Baby to inherit millions if proven progeny of murdered West Vancouver man

A Chinese woman trying to prove her baby daughter has sole claim to the fortune of a murdered West Vancouver millionaire has won her bid for a paternity test.

VANCOUVER — A Chinese woman trying to prove her baby daughter has sole claim to the fortune of a murdered West Vancouver millionaire has won her bid for a paternity test.

A new British Columbia law says the child stands to inherit everything if the results match.

The B.C. Supreme Court has ordered DNA testing on the remains of Gang Yuan, whose body was found chopped into more than 100 pieces. A man has been charged with second-degree murder.

Contending she is Gang’s former lover and the mother of his child, Xuan Yang argues her child is legally entitled to inherit the man’s estimated $50-million estate.

The latest development in the saga worthy of an Asian soap opera occurred on July 14, when a judge approved the woman’s application for the independent genetics investigation.

A DNA laboratory has now been authorized to obtain a sample of remains stored by the B.C. coroner, with testing to be completed by Aug. 26.

The court ordered the results be provided to the administrators of Gang’s estate. The DNA sample must also be preserved and made available for testing by any other possible children of the dead man.

“To the knowledge of the petitioner, the deceased had no other children with any claim to his estate when he passed away,” say court documents, although the claim of Gang fathering only one child has not been proven.

Requests for comment to lawyers representing the administrators were not returned.

Trevor Todd, a Vancouver-based estate litigation lawyer with 42 years experience, said a positive paternity test would entitle the child to her father’s fortune.

“That’s going to be pretty darn conclusive. You can have all sorts of other circumstantial evidence, but it comes to down to blood. It’s 100 per cent,” he said.

“It’s just automatic, nothing to contest. That little rich kid’s going to need a bodyguard,” he joked.

A positive result would mean the case is clear cut based on the law that came into force in March 2014, called the Wills and Estate Succession Act, added Victoria lawyer Charlotte Salomon, who’s been practising in the field nearly two decades.

The law defines what happens to a person’s estate if they have no will, as was the situation when Gang was killed on May 2.

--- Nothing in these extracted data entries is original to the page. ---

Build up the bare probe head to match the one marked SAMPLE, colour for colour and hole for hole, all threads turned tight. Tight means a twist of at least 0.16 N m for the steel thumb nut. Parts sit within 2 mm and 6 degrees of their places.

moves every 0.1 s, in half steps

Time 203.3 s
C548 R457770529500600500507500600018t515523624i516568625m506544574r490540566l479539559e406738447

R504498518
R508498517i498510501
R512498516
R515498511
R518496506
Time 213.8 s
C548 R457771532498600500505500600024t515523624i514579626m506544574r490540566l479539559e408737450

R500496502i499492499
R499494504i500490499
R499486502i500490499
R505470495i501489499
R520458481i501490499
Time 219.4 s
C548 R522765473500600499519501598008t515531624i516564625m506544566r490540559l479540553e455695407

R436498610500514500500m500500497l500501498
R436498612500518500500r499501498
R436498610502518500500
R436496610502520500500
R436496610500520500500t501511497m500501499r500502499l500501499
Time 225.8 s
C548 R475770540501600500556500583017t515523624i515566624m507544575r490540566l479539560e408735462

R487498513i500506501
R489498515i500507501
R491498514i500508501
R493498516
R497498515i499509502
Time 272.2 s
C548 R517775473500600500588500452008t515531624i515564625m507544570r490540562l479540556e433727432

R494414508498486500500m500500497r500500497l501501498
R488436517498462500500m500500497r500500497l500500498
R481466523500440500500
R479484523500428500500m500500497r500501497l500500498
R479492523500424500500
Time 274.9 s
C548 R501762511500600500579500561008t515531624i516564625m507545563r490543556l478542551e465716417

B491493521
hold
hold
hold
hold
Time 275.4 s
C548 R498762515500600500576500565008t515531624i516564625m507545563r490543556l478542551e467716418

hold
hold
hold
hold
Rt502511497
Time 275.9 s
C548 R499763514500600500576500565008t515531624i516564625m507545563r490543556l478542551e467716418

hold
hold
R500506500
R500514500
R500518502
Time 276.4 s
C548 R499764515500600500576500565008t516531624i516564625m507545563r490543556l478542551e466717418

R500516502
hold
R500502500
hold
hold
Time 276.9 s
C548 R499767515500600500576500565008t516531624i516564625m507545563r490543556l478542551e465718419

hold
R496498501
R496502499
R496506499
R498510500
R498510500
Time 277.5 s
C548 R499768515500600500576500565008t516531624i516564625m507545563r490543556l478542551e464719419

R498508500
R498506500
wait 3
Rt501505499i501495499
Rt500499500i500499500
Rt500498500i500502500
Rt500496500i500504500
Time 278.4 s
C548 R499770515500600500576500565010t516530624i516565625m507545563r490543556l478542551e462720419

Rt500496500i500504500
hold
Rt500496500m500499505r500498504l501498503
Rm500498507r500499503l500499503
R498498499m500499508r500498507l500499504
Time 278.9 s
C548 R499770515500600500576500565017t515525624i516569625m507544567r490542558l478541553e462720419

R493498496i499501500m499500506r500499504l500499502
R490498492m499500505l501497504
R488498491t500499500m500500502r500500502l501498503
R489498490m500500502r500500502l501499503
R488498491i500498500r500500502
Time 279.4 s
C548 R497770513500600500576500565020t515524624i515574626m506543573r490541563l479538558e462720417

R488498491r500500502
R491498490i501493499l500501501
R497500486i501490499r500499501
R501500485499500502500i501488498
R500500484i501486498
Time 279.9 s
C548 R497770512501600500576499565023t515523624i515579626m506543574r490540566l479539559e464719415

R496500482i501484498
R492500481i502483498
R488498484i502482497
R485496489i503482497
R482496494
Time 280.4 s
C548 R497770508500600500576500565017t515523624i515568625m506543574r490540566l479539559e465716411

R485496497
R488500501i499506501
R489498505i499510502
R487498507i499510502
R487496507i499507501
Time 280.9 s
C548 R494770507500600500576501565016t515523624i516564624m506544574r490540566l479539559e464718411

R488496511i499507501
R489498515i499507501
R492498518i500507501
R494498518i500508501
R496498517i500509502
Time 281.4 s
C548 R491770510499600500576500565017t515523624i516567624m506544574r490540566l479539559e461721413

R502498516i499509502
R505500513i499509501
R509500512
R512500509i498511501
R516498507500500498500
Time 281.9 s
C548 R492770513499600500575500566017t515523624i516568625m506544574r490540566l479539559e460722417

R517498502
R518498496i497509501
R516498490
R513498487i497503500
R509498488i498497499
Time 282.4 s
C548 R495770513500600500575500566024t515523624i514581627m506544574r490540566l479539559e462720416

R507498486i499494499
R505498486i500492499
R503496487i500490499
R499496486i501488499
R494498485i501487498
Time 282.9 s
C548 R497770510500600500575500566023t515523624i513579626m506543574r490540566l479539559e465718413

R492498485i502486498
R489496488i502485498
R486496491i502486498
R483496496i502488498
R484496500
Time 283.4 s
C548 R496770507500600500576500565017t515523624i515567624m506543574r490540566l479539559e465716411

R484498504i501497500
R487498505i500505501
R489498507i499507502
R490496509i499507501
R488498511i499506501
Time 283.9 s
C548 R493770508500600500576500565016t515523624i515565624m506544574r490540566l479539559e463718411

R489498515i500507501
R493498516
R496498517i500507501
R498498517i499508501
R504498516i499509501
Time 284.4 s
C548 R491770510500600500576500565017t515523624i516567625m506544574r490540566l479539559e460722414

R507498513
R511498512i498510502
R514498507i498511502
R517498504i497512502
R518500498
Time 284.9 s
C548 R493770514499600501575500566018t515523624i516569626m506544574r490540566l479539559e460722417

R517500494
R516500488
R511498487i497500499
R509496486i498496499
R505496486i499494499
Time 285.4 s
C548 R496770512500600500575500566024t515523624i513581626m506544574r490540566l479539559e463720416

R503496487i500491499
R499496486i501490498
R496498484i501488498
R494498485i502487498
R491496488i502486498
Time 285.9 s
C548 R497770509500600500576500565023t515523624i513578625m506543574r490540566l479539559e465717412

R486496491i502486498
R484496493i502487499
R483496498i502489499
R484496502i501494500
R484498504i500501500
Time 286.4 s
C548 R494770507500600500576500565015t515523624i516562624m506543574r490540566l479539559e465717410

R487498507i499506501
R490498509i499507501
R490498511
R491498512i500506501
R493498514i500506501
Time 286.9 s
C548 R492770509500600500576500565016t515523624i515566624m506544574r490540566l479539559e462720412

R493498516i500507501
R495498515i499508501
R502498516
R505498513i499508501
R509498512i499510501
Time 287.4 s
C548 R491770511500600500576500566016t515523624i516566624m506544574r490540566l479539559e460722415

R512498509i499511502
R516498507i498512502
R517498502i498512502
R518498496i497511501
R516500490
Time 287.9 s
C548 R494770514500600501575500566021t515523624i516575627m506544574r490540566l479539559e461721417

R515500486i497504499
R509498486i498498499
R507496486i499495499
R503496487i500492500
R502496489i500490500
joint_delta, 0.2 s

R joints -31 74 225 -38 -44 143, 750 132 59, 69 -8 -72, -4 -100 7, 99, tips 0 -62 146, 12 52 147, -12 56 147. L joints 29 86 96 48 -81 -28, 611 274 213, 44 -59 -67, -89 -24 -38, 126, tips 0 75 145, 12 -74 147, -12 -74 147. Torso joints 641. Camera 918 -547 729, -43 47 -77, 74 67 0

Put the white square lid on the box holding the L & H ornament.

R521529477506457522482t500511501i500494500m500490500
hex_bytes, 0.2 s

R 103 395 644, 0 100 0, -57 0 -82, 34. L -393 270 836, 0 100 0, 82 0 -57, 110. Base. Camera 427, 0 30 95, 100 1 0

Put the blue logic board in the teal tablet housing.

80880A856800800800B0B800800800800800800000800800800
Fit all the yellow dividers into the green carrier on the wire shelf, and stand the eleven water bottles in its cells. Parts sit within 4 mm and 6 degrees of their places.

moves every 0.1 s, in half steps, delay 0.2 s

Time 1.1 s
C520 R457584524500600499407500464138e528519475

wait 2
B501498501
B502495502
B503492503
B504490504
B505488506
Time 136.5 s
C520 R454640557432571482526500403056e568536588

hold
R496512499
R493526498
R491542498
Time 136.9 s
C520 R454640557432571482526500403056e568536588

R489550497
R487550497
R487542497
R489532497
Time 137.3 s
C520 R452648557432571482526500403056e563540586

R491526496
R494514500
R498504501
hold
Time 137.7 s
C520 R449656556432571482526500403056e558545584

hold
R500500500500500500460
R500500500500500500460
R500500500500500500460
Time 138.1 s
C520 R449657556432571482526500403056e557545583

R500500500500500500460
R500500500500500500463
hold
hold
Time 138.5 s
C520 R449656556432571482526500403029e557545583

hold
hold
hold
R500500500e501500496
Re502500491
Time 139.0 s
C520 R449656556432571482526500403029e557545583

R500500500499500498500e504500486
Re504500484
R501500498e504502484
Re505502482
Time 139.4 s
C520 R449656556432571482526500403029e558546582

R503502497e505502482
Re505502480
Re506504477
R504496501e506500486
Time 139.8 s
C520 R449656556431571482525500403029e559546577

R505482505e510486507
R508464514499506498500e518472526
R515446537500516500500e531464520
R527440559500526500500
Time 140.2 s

If the baby is proven to be his offspring, the court would appoint a guardian to hold the money in trust. The remaining funds would flow to the child at age 19.

Xuan also stands to gain a pretty nice lifestyle, Salomon said.

“She can say, ’I have to provide for my child to live in a nice house, in a nice neighbourhood where there’s good schools, and of course I’ll need a nice car to transport her everywhere, and, and, and’…,” said Salomon.

“You can see where there may be some motivation here. In addition to having something for your child, she gets a little bit of a good ride.”

The legalities make the back story even more curious.

Xuan alleges her lover’s brother has tried blocking her daughter’s potential windfall. Her petition to the court claimed he wanted to handle the DNA testing himself, and was moving to cremate the man’s remains.

The woman meanwhile describes a love affair over several weeks after she and Gang met in Beijing. They vacationed in Las Vegas, Miami and Mexico before she gave birth in California.

Xuan has put forward evidence, including text messages, that the man was excited about the birth. The two were planning a life together, she stated in court documents.

Few details have ben released about the man’s death. Li Zhao, a 54-year-old man married to the victim’s cousin, faces the second-degree murder charge.

Gang’s home in a tony West Vancouver neighbourhood was in the name of the accused.